My position on AI use in interviews is nuanced. I don't ban AI tools, but I do expect candidates to disclose if they're using them. If a candidate uses AI and tells me about it, we can have a productive conversation about how they used it and what their own contribution was. If we've asked, and they haven't disclosed, that's a failure of integrity that outweighs technical competence. When you're hiring someone to join a team, trust matters as much as skill.
This isn't a hypothetical concern. I've encountered candidates who were clearly using AI during interviews and couldn't explain their own answers. I'm not alone. CNBC reported in 2025 that tools like Interview Coder and Cluely now use invisible screen overlays that are undetectable by standard screen sharing, and hiring managers describe the telltale pattern of a pause, an "Hmm," and then a suspiciously perfect answer. An analysis of over 19,000 interviews by Fabric found that cheating adoption more than doubled from 15% to 35% between June and December 2025, with technical roles showing a 48% cheating rate.
I've also encountered the broader trend of candidates working at multiple companies simultaneously. This is a real and growing problem in remote engineering. A ResumeBuilder.com survey found that 37% of remote workers hold two full-time jobs, with AI tools making it increasingly feasible to juggle multiple roles within a standard workweek. Both of these trends make it even more critical that your interview process evaluates the actual human sitting across from you, not just the output they produce.

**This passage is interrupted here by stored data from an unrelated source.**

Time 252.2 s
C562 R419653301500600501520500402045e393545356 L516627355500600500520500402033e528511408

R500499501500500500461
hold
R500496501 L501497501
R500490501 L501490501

What I haven't solved yet¶
No hiring process is perfect, and I don't want to pretend mine is. There are areas I'm still actively working to improve.
Evaluating candidates from very different technology stacks remains a challenge. When someone's entire career has been in a language or ecosystem that's different from what we use, the past project deep-dive still works for assessing how they think, but it's harder to gauge how quickly they'll become productive in a new environment. I haven't found a clean solution for this that doesn't fall back on the kind of generalized assessments I've moved away from.
Scaling the process is another challenge. Deep-dive conversations take time and they're significantly more time-intensive per candidate than a timed assessment that can be administered asynchronously. When you're hiring for many roles simultaneously, the time cost is real. I've mitigated this by involving more of the team in interviews, but that creates its own overhead.
And the overall hiring pipeline is still slower than I'd like. The industry-wide process of sourcing, screening, interviewing, and closing candidates has friction at every stage. Improving my interview process doesn't fix the weeks lost to scheduling coordination, offer negotiations, and notice periods.
What actually matters¶
I've been hiring engineers across industries for nearly two decades and for companies ranging from pre-seed startups to Fortune 500 corporations. I've been wrong about candidates in both directions; people I was confident about who didn't work out, and people I had reservations about who became some of the strongest members of the team.
What I've learned is that the interview process should evaluate what actually matters on the job: Can this person reason about complex systems? Can they communicate clearly and work constructively with others? Do they take ownership of outcomes, not just code? Are they honest about what they know and what they don't?
No timed assessment answers those questions. A conversation does.